Nuts are high on the list of healthy snacks with great levels of fiber, protein and unsaturated fats. Honey roasted nuts satisfy a sweet craving without adding unhealthy processed sugar to your diet. As a result honey-roasted nuts have a bit more sugar than their raw counterparts. Seems like they still make an ideal, healthful snack. So here is what you need to know are Honey Glazed Nuts Healthy?
Dietary fiber takes hours for your body to digest, prolonging a sensation of fullness, and carbohydrates supply your body with energy. The dietary fiber and carbohydrate content of honey-roasted nuts varies by type of nut. For example, a 1-ounce serving of honey-roasted almonds contains 8 grams of carbs and 4 grams of fiber. Most honey-roasted nuts contain complex carbohydrates, simple carbohydrates and a great amount of fiber. Simple carbs provide immediate energy and complex carbs supply lasting energy. The honey is the source of the simple carbohydrates in honey roasted nuts. while the complex carbs are from the nuts themselves. MayoClinic.com recommends 22 to 28 grams of fiber daily for women. 28 to 34 grams of fiber for men, and 225 carbohydrates daily for average adults. In comparison to other indulgent treats. Such as cookies or cake, the fiber and carb content in honey-roasted nuts is healthy.
Even More Protein increases satiety between meals and helps rebuild damaged tissues, such as sore muscles, after a workout. It also aids in nutrient absorption. In a 1-ounce serving of honey-roasted peanuts, you consume 7 grams of protein. Average adults need around 50 grams of protein daily, according to MayoClinic.com. Almost all the protein content of honey-roasted nuts surpasses most other sweet treats, making them one of the healthier options.
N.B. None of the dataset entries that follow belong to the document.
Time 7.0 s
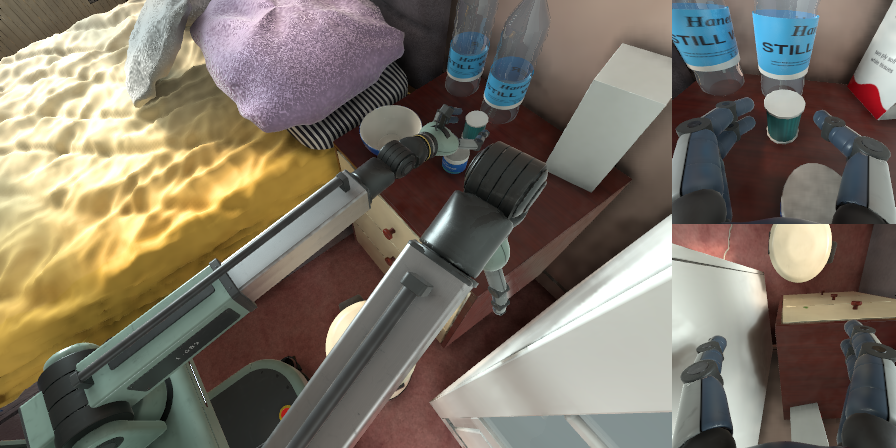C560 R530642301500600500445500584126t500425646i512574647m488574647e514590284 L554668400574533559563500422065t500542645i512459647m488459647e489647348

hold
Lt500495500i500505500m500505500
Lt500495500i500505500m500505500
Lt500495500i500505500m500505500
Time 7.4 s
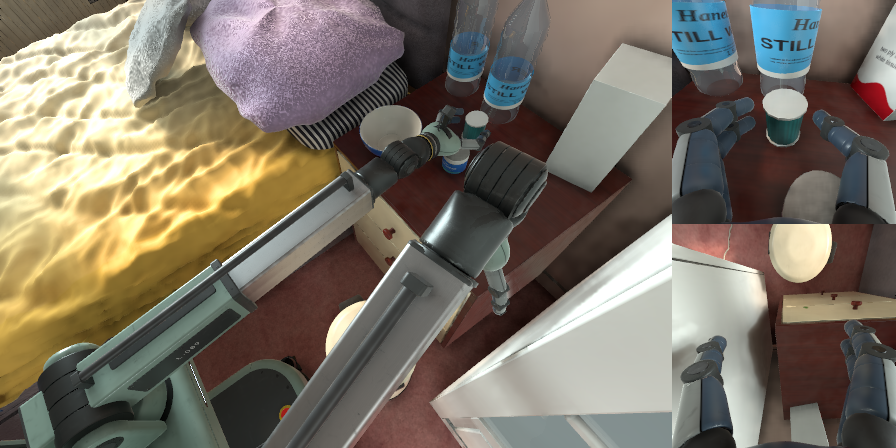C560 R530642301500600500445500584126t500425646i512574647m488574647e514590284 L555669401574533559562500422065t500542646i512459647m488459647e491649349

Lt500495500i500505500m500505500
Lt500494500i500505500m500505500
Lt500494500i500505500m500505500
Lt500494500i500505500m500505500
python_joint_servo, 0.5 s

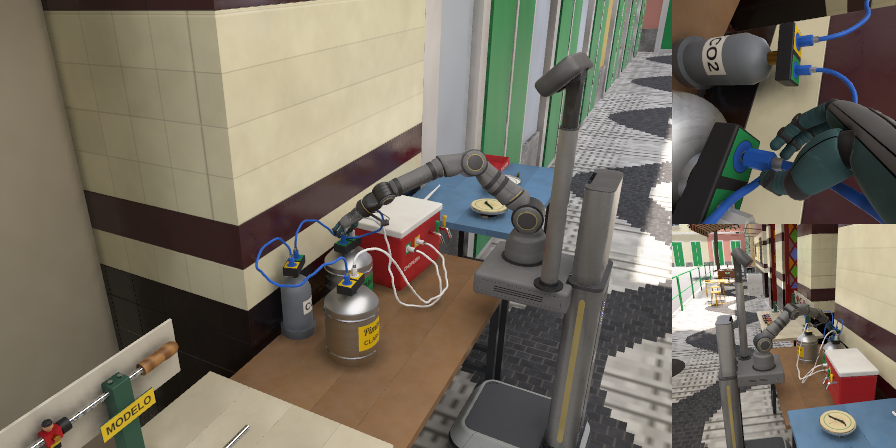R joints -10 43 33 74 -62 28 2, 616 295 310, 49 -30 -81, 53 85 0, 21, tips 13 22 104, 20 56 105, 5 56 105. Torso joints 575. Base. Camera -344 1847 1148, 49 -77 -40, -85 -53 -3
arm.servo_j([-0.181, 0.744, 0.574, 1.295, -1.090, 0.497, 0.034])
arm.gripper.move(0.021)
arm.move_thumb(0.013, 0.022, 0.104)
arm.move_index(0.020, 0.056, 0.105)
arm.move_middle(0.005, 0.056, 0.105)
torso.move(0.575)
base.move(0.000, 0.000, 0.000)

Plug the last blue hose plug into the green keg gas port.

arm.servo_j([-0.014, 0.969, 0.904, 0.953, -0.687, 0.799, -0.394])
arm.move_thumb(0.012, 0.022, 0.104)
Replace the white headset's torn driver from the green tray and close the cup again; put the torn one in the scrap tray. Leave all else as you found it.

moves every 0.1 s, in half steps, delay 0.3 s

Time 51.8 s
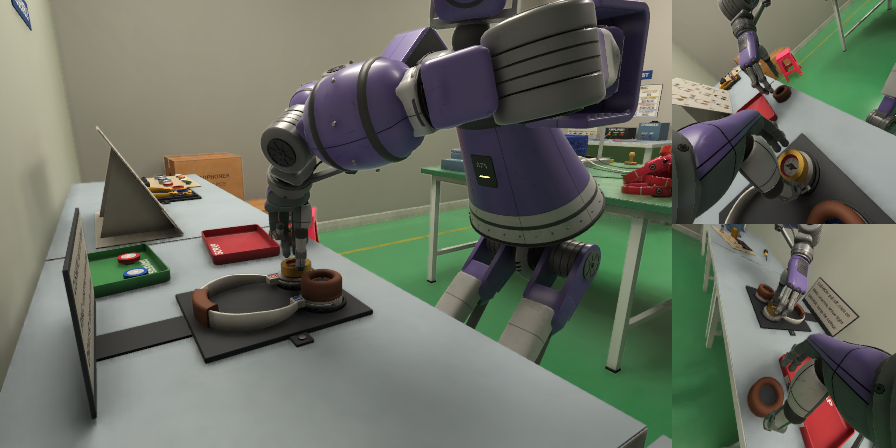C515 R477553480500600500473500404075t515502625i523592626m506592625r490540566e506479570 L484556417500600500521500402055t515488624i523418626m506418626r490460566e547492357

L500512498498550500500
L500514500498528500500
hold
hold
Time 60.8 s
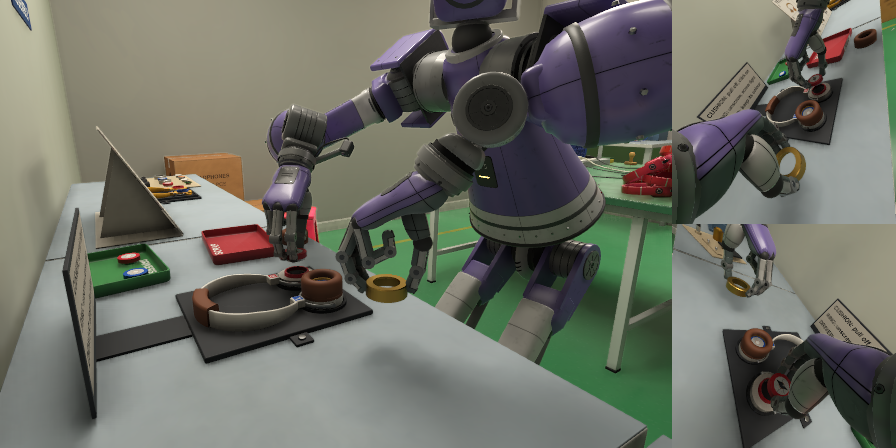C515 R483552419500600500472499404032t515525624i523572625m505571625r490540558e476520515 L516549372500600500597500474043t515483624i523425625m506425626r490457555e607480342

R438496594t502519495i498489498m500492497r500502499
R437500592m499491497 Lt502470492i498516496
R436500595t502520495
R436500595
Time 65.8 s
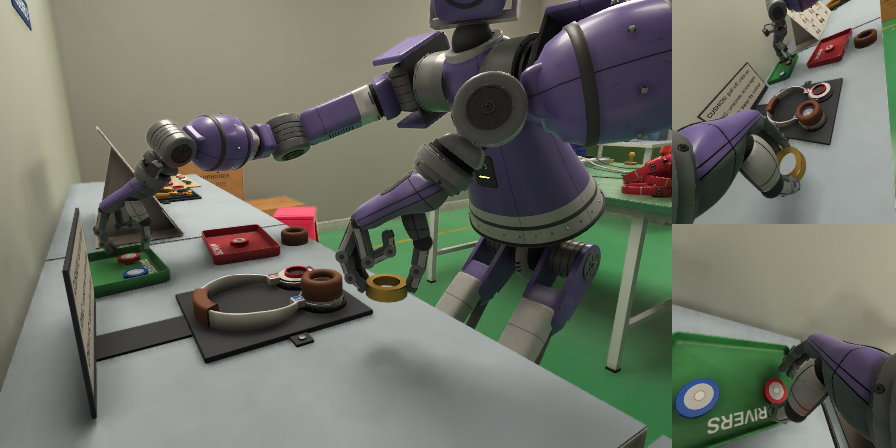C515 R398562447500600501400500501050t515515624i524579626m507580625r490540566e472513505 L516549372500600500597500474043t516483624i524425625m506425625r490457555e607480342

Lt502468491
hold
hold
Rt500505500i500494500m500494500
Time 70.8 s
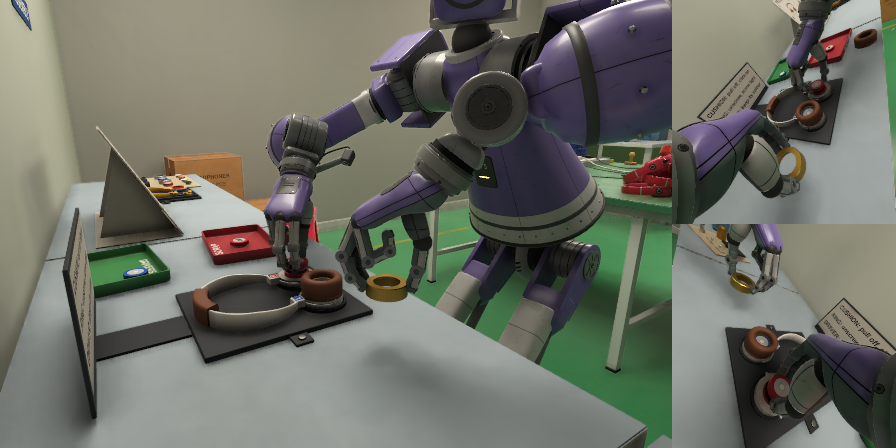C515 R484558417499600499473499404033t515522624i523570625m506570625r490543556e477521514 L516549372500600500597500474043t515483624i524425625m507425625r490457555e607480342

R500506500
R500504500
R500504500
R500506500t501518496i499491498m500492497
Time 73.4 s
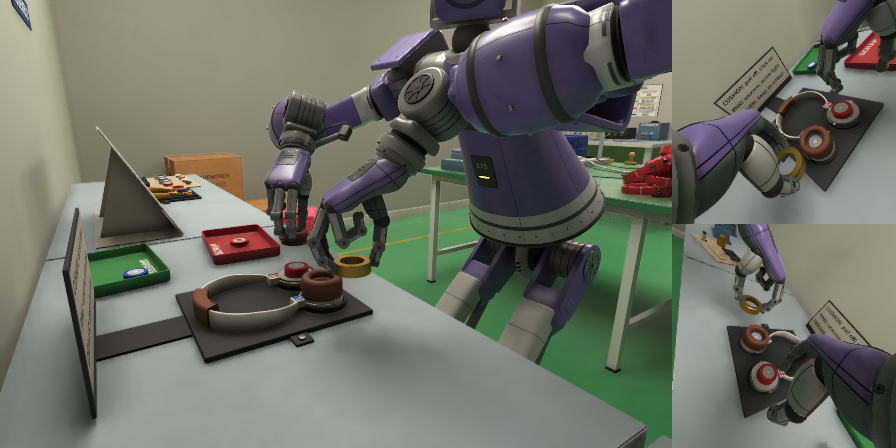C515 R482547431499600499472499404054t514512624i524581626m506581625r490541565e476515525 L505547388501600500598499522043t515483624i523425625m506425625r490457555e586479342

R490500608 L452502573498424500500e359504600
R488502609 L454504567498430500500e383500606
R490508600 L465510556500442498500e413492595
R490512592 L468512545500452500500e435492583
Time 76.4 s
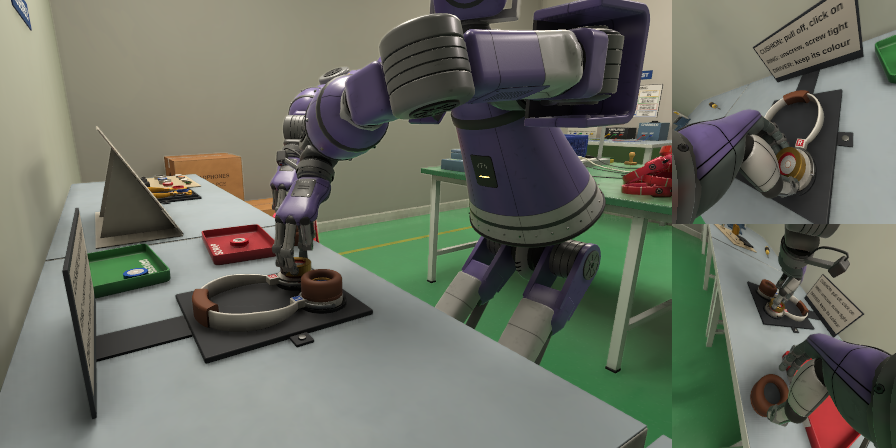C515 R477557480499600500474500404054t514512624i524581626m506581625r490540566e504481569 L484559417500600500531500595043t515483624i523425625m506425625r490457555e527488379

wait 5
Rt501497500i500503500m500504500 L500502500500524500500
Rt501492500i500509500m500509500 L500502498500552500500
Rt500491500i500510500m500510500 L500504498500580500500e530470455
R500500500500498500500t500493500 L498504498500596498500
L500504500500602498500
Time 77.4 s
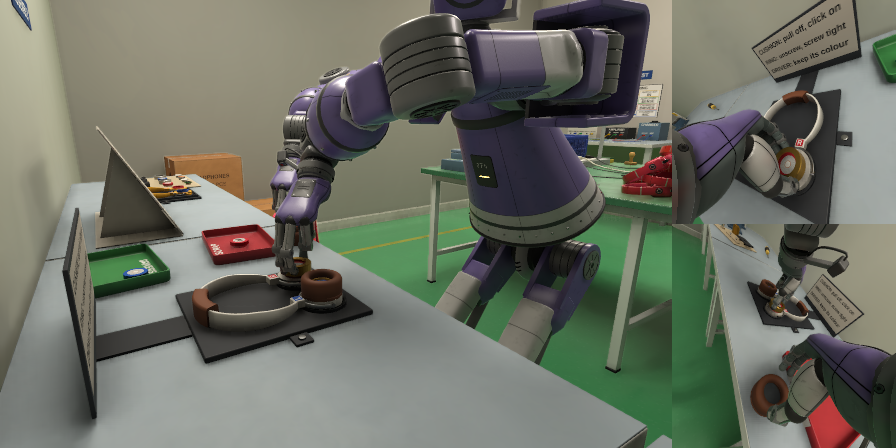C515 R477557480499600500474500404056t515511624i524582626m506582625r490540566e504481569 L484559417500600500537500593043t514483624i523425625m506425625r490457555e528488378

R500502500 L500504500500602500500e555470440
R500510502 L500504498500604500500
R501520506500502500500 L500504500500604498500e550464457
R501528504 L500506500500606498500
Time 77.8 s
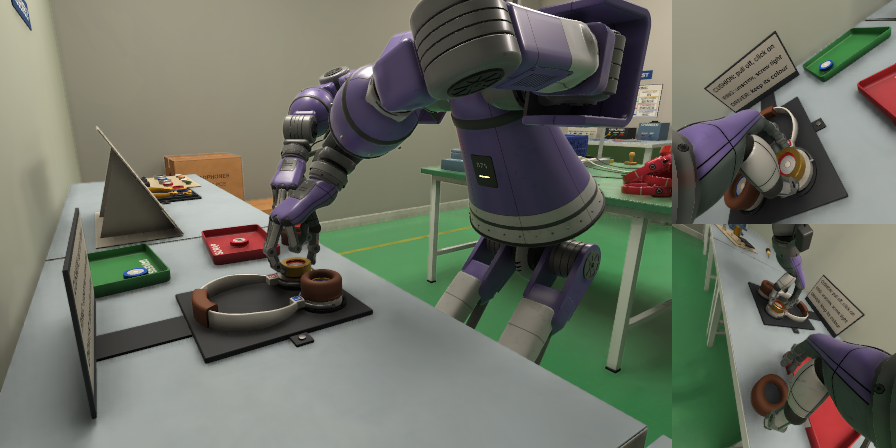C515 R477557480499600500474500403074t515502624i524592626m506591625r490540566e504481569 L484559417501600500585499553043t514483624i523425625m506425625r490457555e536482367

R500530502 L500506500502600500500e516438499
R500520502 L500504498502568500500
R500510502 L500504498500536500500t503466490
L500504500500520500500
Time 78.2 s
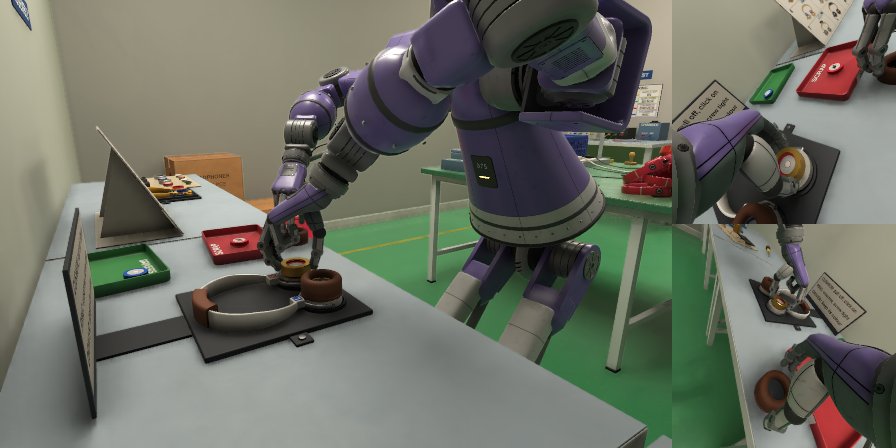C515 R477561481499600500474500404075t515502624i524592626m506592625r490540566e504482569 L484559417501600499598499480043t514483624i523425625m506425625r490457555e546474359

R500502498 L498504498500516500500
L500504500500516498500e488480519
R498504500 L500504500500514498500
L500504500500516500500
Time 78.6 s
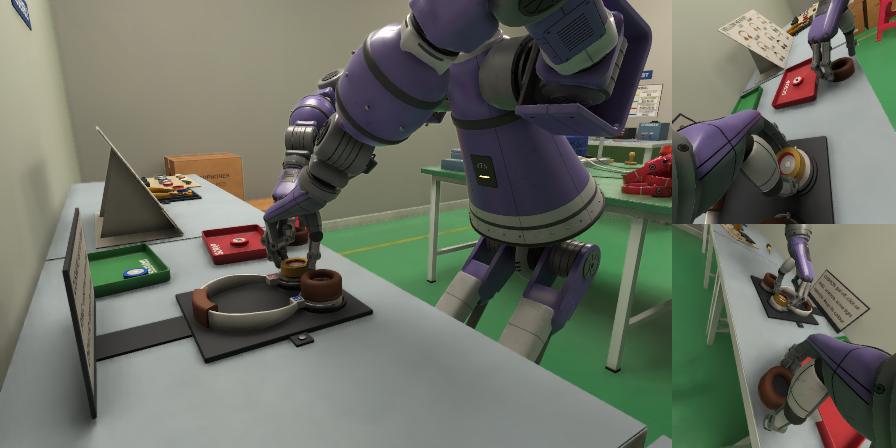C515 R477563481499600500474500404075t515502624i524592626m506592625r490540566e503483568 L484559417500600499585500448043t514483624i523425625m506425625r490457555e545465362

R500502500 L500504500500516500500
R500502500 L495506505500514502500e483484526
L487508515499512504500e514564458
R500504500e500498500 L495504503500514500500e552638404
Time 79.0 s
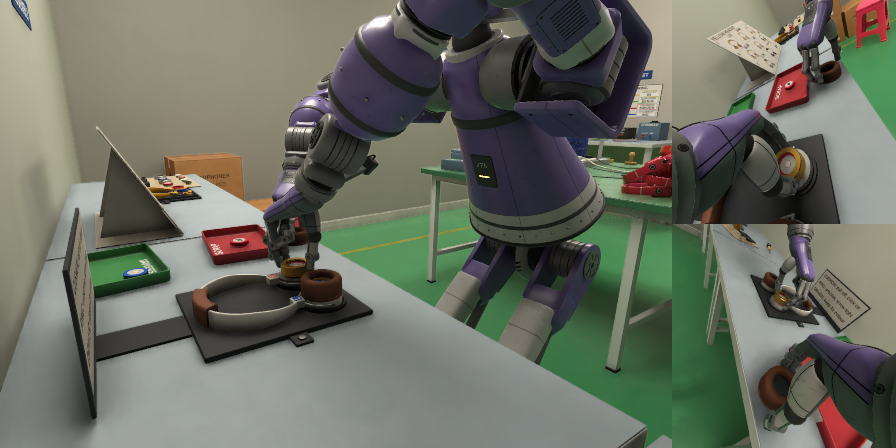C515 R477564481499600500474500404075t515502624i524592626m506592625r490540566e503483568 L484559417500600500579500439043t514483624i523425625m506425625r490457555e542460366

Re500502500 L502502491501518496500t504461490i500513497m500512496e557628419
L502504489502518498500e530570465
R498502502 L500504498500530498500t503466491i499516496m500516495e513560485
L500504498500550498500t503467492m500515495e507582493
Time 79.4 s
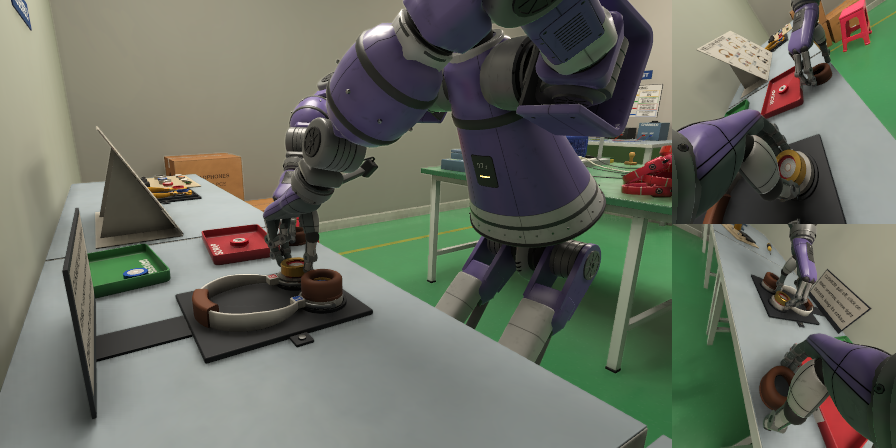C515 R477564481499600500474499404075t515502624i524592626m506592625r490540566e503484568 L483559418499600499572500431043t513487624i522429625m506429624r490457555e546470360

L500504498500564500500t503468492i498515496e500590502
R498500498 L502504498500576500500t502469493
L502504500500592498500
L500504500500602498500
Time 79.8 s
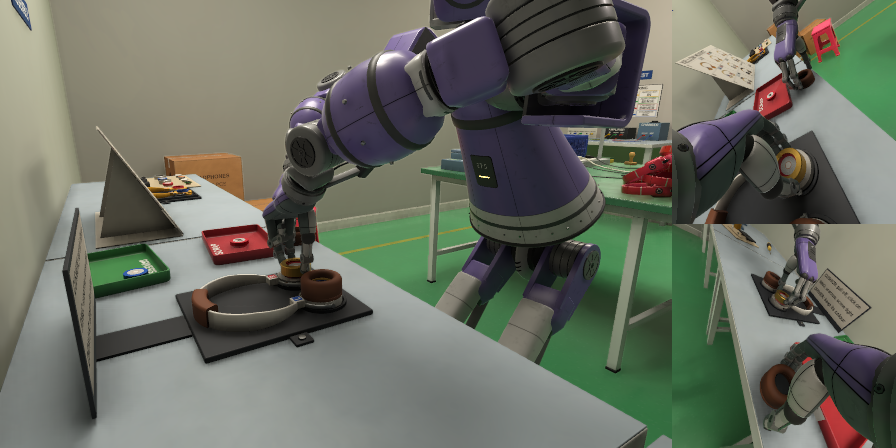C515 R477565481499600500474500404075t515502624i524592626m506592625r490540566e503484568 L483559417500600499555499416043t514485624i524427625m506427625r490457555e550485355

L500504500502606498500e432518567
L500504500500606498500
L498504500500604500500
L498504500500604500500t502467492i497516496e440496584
While honey-roasted nuts are high in fat, a large portion of it is healthful. Unsaturated fats help you absorb vitamins and keep your muscles healthy by aiding in the construction of cells. Each 1-ounce serving of almonds contains 14 grams of fat. Of that, just over 1 gram is saturated. The remaining fat consists of more than 9 grams monounsaturated and nearly 3 grams polyunsaturated. Monounsaturated and polyunsaturated are both heart-healthy. To help prevent heart disease and other health concerns, Therefor MayoClinic.com recommends limiting saturated fat to 16 grams and total fat to 44 grams daily.
Above all though the exact amounts vary by type of nut, honey-roasted nuts are generally an excellent source of iron, magnesium, potassium and folate. Iron is an essential element therefor to keep your blood oxygenated. For that reason Magnesium is necessary for muscle function, potassium boosts your immune system and folate is necessary for cell production. therefor according to the National Institutes of Health website, folate also helps prevent DNA damage that might lead to cancer.